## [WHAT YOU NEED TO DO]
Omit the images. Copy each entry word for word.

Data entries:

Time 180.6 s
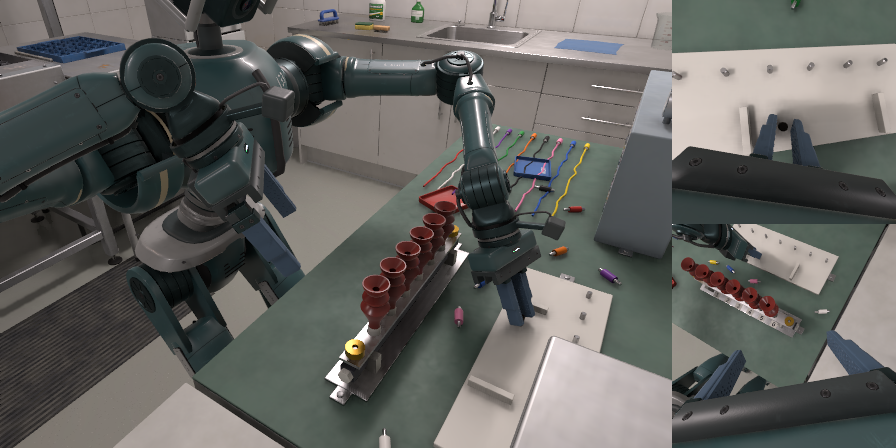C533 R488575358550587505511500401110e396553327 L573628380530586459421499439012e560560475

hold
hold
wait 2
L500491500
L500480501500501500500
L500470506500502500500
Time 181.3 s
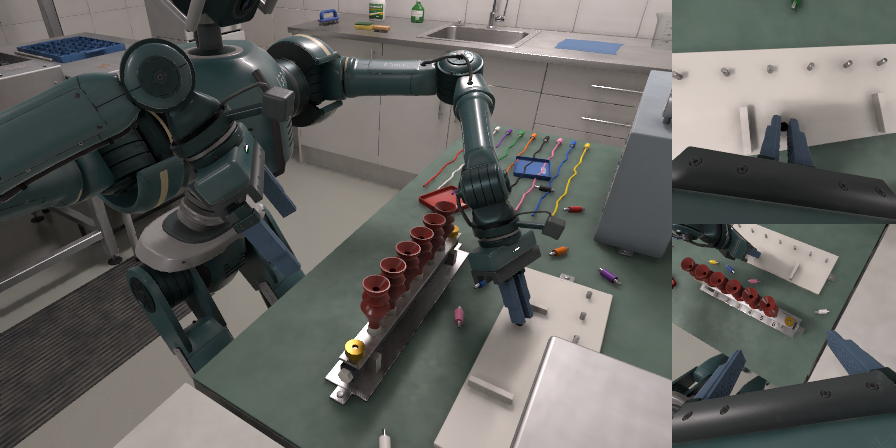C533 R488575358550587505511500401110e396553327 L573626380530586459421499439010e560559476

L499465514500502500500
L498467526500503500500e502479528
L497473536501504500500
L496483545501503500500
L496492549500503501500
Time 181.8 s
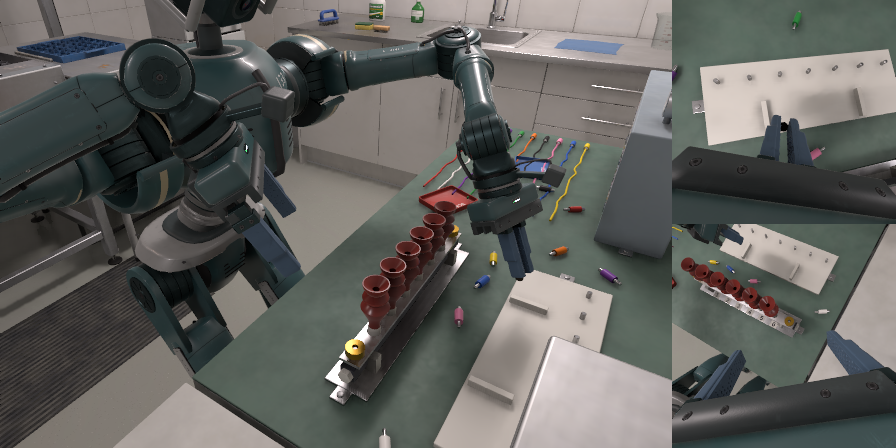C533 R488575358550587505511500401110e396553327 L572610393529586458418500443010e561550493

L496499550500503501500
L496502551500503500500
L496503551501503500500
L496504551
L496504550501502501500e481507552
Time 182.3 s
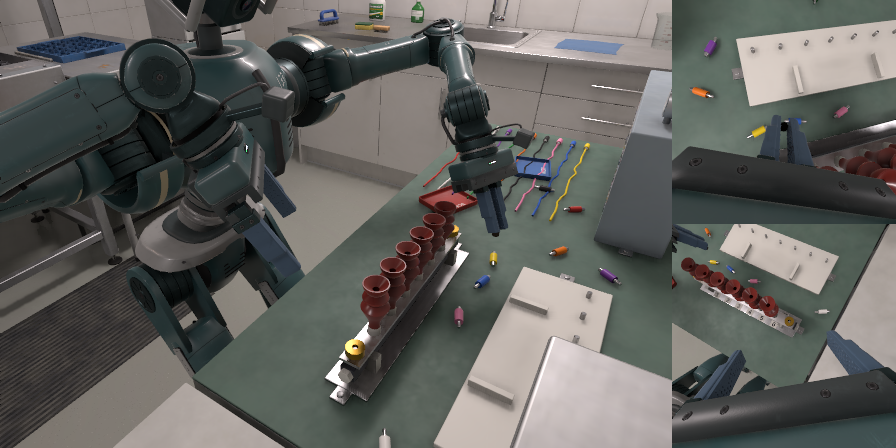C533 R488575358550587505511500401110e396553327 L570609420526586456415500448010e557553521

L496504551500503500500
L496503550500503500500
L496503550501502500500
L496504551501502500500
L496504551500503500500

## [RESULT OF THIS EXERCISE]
Time 180.6 s
C533 R488575358550587505511500401110e396553327 L573628380530586459421499439012e560560475

hold
hold
wait 2
L500491500
L500480501500501500500
L500470506500502500500
Time 181.3 s
C533 R488575358550587505511500401110e396553327 L573626380530586459421499439010e560559476

L499465514500502500500
L498467526500503500500e502479528
L497473536501504500500
L496483545501503500500
L496492549500503501500
Time 181.8 s
C533 R488575358550587505511500401110e396553327 L572610393529586458418500443010e561550493

L496499550500503501500
L496502551500503500500
L496503551501503500500
L496504551
L496504550501502501500e481507552
Time 182.3 s
C533 R488575358550587505511500401110e396553327 L570609420526586456415500448010e557553521

L496504551500503500500
L496503550500503500500
L496503550501502500500
L496504551501502500500
L496504551500503500500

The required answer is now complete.